- Robert Knight in 1967

Background information
- Born: Robert Henry Peebles April 21, 1940 Franklin, Tennessee, U.S.
- Died: November 5, 2017 (aged 77) Nashville, Tennessee, U.S.
- Genres: Soul, pop
- Occupations: Singer
- Years active: 1960–2017
- Labels: Dot, Monument

= Robert Knight (singer) =

American singer (1940–2017)

Robert Knight (born Robert Henry Peebles; April 21, 1940 – November 5, 2017) was an American singer, best known for his 1967 recording of the song "Everlasting Love".

==Career==
Robert Peebles was born in Franklin, Tennessee, United States, in 1940 according to family and official records, though some sources give the year 1945. As Robert Knight, he made his professional vocal debut with the Paramounts, a quintet consisting of school friends. Signed to Dot Records in 1960, they recorded "Free Me" in 1961, a US R&B hit single that outsold a rival version by Johnny Preston.

After this initial success, their subsequent releases flopped, resulting in a breakup of the group. They also broke their recording contract with Dot and were prevented from recording for 4 1/2 years. Knight attended Tennessee State University, where he studied chemistry and sang with the Fairlanes, a vocal trio.

In 1967, after Knight was seen performing with the Fairlanes in Nashville at a Vanderbilt University fraternity, he was offered a contract as a solo artist by the Rising Sons label. His first recording, "Everlasting Love", written by label owners Buzz Cason and Mac Gayden, was a success, reaching number 14 on the US R&B chart and number 13 on the Hot 100 on 18–25 November 1967. This enduring song was an even bigger success in the UK the following year when a version by Love Affair reached number 1, preventing Knight's version from progressing further than number 40.

Knight scored two further pop hits at home, "Blessed Are the Lonely" and "Isn't It Lonely Together". In the 1970s he hit the UK Singles Chart again with the re-issue of his 1968 recording "Love on a Mountain Top", reaching number 10 in early 1974 in the UK Singles Chart. The song was also written by Cason and Gayden. The re-issued "Everlasting Love" went even higher in the UK in 1974, reaching the Top 20, and Carl Carlton's version peaked at number 6 on the Hot 100 on 23–30 November 1974, seven years to the week after Knight's version peaked. His final UK chart record was "Better Get Ready for Love" which reached number 53 in May 1974.
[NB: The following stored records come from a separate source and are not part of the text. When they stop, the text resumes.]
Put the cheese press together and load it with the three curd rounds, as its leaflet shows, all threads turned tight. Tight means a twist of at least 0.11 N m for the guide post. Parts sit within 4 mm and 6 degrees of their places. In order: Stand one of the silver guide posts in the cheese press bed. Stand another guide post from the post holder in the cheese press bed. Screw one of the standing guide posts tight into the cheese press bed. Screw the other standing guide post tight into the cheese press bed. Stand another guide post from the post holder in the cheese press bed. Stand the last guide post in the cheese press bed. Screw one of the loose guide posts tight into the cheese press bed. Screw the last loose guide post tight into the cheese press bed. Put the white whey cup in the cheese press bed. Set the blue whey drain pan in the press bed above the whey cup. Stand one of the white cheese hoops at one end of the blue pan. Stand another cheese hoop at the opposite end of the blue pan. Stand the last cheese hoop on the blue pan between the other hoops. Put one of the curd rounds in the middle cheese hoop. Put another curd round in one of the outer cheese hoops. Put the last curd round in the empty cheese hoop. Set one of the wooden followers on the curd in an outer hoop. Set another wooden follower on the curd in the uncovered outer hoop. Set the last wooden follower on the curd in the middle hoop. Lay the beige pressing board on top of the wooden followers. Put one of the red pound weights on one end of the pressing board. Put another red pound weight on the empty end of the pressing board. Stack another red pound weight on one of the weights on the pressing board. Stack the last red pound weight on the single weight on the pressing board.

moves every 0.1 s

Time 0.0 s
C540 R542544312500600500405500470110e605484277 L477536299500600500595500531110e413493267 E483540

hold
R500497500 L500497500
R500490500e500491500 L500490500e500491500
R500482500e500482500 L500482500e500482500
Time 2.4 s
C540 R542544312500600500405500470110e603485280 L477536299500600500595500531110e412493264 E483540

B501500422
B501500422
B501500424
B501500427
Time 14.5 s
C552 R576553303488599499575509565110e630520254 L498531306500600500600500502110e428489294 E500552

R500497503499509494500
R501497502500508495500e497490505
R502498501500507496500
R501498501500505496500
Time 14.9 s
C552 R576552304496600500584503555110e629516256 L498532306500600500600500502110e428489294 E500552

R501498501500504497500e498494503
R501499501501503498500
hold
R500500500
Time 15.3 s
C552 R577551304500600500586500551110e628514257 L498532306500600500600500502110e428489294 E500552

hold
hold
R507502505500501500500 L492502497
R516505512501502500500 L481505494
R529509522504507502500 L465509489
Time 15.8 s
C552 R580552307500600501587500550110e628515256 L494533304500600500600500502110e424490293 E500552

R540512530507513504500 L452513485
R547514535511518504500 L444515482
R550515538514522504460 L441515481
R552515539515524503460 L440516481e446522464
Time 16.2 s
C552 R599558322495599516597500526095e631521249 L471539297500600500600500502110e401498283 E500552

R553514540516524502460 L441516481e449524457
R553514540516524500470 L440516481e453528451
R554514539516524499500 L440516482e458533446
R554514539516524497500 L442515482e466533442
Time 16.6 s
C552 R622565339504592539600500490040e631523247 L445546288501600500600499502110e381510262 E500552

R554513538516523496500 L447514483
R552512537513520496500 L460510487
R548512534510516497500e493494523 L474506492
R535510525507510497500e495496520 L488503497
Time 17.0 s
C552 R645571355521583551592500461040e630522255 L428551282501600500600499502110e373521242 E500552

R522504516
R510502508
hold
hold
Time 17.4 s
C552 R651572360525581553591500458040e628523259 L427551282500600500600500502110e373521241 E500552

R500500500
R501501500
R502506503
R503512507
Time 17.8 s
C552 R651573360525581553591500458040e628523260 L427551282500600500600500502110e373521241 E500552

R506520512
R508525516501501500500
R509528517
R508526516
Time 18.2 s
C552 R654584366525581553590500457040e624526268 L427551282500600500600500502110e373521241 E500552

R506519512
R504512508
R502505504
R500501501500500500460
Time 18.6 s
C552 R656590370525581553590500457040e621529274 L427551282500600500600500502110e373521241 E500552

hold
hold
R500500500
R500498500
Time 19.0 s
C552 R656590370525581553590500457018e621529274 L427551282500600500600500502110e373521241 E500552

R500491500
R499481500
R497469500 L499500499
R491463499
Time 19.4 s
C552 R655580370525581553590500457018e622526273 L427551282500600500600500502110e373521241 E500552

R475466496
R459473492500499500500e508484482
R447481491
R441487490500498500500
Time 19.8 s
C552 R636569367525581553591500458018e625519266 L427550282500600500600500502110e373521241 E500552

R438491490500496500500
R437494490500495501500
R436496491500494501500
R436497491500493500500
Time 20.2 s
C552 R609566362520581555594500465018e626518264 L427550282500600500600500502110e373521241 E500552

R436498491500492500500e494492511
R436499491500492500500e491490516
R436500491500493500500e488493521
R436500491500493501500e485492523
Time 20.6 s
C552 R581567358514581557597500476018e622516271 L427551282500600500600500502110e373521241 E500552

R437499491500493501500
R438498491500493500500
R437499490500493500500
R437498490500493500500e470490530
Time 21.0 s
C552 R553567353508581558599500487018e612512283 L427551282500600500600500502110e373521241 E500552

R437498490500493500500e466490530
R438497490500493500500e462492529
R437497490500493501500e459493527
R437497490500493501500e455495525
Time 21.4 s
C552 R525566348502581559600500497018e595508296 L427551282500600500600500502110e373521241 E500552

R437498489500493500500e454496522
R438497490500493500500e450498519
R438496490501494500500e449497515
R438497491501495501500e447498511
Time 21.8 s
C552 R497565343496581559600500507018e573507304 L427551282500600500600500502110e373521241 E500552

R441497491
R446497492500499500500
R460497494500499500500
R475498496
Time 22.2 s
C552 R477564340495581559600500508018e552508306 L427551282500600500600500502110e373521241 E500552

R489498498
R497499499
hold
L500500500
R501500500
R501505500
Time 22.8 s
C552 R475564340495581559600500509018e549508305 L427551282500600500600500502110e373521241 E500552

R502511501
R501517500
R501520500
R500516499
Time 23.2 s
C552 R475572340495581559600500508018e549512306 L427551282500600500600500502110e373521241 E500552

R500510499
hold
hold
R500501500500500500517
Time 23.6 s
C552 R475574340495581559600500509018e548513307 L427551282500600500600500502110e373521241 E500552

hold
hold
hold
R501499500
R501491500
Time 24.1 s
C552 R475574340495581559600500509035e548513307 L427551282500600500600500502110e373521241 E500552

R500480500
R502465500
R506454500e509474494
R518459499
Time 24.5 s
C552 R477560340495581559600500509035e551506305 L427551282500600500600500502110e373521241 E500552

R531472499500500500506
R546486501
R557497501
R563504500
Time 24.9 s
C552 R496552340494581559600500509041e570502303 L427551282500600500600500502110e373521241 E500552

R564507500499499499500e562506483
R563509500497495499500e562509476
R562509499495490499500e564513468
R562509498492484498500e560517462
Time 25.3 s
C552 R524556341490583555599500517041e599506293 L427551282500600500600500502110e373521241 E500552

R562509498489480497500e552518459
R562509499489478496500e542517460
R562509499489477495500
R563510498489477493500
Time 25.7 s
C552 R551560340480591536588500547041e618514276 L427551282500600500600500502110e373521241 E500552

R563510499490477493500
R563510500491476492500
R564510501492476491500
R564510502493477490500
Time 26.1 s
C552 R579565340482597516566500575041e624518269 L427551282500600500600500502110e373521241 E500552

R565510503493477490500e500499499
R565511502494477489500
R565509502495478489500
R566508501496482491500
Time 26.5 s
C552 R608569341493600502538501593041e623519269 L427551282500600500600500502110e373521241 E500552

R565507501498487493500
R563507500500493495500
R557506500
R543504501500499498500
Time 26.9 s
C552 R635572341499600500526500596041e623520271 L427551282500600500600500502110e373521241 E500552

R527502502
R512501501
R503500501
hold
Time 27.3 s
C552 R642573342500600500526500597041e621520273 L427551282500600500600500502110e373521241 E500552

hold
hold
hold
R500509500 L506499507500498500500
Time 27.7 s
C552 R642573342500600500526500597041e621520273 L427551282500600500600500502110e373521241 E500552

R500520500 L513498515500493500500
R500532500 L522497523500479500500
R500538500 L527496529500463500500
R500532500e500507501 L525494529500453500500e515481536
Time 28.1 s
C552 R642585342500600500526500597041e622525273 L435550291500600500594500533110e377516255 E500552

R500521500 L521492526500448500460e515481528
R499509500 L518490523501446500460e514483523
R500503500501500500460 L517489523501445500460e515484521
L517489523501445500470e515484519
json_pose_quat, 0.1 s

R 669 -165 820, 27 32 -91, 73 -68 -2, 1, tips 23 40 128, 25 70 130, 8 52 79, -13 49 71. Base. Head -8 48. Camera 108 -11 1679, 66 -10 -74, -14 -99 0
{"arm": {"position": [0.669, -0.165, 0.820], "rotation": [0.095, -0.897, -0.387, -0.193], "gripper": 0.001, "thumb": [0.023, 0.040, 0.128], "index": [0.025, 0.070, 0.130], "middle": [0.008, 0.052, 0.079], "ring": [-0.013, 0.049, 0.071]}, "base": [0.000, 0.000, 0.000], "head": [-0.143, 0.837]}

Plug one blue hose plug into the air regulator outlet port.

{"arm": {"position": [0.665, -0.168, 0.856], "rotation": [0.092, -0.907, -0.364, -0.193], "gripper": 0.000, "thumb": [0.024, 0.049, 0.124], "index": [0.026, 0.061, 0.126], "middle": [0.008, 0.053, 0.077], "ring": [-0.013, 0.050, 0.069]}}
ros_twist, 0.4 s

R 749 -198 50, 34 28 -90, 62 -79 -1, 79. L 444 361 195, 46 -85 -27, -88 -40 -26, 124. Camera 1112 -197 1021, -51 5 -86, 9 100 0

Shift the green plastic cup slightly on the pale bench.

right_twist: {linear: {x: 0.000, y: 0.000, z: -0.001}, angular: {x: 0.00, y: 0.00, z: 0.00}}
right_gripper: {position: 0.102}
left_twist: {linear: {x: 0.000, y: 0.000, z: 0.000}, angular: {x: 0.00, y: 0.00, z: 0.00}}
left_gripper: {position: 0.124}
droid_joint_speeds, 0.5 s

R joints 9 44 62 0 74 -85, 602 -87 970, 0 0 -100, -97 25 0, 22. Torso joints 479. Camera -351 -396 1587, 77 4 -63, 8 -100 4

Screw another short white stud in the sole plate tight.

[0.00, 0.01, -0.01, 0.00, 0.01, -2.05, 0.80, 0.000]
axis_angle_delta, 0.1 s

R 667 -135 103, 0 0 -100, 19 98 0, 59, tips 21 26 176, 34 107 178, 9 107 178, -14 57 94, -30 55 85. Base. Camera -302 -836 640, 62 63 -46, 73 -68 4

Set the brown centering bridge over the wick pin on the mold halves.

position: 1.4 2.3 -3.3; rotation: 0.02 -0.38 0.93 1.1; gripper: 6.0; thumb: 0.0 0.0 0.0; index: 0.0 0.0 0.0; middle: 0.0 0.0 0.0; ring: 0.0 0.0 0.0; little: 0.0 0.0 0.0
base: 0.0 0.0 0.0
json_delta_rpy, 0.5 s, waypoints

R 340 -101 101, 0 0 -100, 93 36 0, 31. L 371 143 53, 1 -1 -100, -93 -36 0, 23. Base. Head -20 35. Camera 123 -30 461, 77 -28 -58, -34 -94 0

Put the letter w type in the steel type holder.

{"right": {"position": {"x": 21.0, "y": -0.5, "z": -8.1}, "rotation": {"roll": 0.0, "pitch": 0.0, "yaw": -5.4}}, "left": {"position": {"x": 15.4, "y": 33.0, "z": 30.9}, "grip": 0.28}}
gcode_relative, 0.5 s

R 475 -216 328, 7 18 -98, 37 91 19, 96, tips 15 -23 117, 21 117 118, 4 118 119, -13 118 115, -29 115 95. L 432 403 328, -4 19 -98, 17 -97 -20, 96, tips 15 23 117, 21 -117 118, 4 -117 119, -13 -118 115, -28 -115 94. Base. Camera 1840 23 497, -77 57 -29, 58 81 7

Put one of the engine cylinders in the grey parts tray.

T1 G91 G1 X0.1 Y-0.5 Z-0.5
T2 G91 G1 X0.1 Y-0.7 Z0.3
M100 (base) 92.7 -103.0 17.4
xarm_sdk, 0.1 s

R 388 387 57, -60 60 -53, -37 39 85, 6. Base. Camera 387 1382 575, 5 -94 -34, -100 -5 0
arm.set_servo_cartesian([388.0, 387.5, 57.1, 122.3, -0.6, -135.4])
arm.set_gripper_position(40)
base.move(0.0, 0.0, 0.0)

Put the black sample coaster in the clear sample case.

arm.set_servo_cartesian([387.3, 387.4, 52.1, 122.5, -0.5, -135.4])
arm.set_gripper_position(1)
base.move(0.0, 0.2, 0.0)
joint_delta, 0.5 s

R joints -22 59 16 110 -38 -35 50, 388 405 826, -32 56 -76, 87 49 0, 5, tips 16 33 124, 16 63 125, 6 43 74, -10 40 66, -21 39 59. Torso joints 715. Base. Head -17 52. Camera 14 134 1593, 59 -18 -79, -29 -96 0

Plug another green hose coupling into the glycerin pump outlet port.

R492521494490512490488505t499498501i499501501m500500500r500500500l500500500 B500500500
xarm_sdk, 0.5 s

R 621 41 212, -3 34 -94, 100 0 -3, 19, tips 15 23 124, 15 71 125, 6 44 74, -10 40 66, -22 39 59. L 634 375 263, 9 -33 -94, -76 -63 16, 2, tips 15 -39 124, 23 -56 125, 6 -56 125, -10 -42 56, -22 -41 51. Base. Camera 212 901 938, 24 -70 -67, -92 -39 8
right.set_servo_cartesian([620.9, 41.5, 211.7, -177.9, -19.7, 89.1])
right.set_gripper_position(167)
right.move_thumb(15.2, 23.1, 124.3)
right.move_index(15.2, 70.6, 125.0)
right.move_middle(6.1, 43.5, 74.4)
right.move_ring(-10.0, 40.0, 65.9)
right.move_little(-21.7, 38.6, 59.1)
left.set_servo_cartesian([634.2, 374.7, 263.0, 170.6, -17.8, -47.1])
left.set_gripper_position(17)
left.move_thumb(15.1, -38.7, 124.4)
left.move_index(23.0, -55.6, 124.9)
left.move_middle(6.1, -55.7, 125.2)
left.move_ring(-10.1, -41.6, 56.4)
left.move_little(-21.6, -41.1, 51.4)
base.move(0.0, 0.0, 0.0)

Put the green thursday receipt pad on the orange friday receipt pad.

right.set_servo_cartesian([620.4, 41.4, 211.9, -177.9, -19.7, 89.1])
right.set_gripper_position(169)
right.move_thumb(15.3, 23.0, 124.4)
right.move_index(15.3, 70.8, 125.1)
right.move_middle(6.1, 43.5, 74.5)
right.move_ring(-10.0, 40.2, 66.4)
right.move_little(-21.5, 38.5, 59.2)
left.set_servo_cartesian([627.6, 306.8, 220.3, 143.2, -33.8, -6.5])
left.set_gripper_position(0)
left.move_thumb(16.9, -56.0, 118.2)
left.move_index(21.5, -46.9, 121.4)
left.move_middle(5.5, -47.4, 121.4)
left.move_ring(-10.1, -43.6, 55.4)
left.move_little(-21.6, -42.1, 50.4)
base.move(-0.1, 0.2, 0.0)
He also worked for Vanderbilt University as a chemical lab technician, a chemistry teacher, and a member of the grounds crew.

Knight died at home in Nashville, Tennessee, aged 77.

==Discography==
===Studio albums===

| Year | Album | US Pop |
| 1967 | Everlasting Love | 196 |
| 1971 | Love on a Mountain Top (UK only) | — |
"—" denotes releases that did not chart.

===Singles===

| Year | Single | Chart positions |  |  |  |
| US Pop | US R&B | UK | CAN |
| 1967 | "Everlasting Love" | 13 | 14 | 40 | 26 |
| 1968 | "Blessed Are the Lonely" | 97 | — | — | — |
| "Isn't It Lonely Together" | 97 | — | — | 85 |
| 1970 | "I Only Have Eyes for You" | — | — | — | — |
| 1973 | "Love on a Mountain Top" | — | — | 10 | — |
| 1974 | "Everlasting Love" (reissue) | — | — | 19 | — |
| "Better Get Ready for Love" | — | — | 53 | — |
| "The Outsider" | — | — | — | — |
| 1975 | "I'm Coming Home to You" | — | — | — | — |
| 1976 | "I've Got News for You" | — | — | — | — |
"—" denotes releases that did not chart or were not released in that territory.